In the clustering setting, we exploited the learned clinical prototypes as centroids of attribute-specific clusters. Here, we compare their performance to that of baseline methods when clustering multiple patient attributes (namely, cardiac arrhythmia disease class, sex, and age). The main takeaways is that CROCS outperforms the state-of-the-art method, DTC, across datasets and attributes. As such, if you are looking to cluster data points according to multiple patient attributes, we recommend using the CROCS framework.

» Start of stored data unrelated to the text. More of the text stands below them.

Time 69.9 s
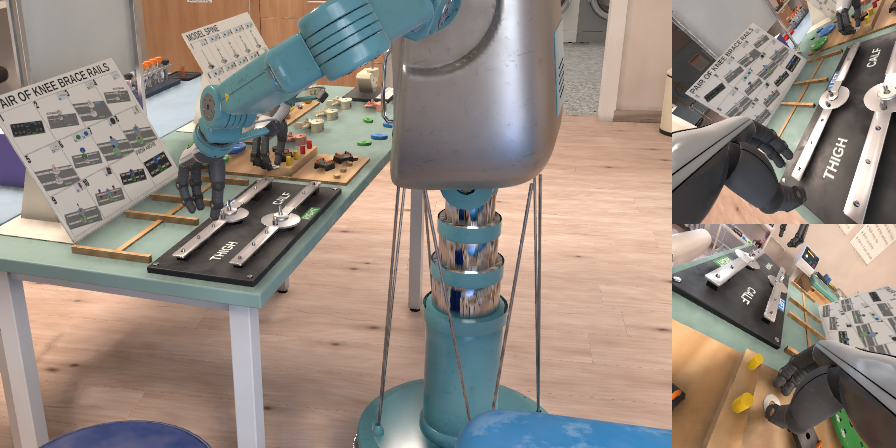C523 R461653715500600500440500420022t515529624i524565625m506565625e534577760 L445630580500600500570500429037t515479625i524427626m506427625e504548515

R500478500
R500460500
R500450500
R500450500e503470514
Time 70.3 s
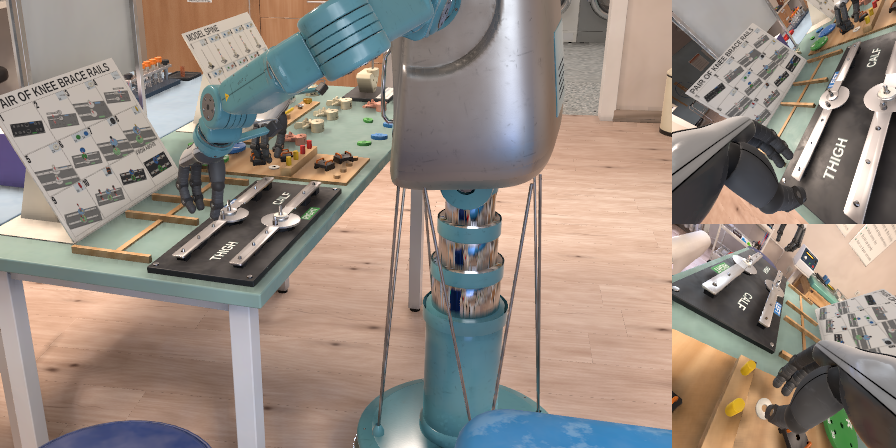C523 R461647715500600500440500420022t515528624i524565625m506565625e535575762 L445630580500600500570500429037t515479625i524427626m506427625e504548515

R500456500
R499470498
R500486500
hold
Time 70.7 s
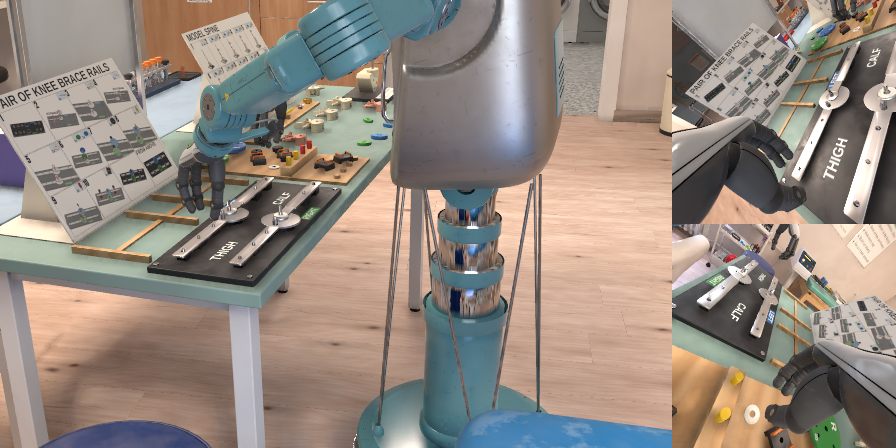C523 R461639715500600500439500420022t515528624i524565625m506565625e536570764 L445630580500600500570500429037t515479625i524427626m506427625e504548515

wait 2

In the retrieval setting, we exploit the learned clinical prototypes as queries to search through a database of unlabelled cardiac signals and retrieve those which are most similar. Doing so for a particular clinical prototype (associated with sinus rhythm disease class, male sex group, and the age group under 25 years old) leads to the results below. We find that this prototype is closer to unseen data points which belong to the same disease class than to those from a different class. This suggests that CROCS is likely to retrieve relevant cardiac signals, a claim supported by the relevance of the six closest ECG signals (green bounding boxes indicate relevant cardiac signals). Such behaviour is in stark contrast to queries learned by DTC, which struggle to retrieve relevant cardiac signals.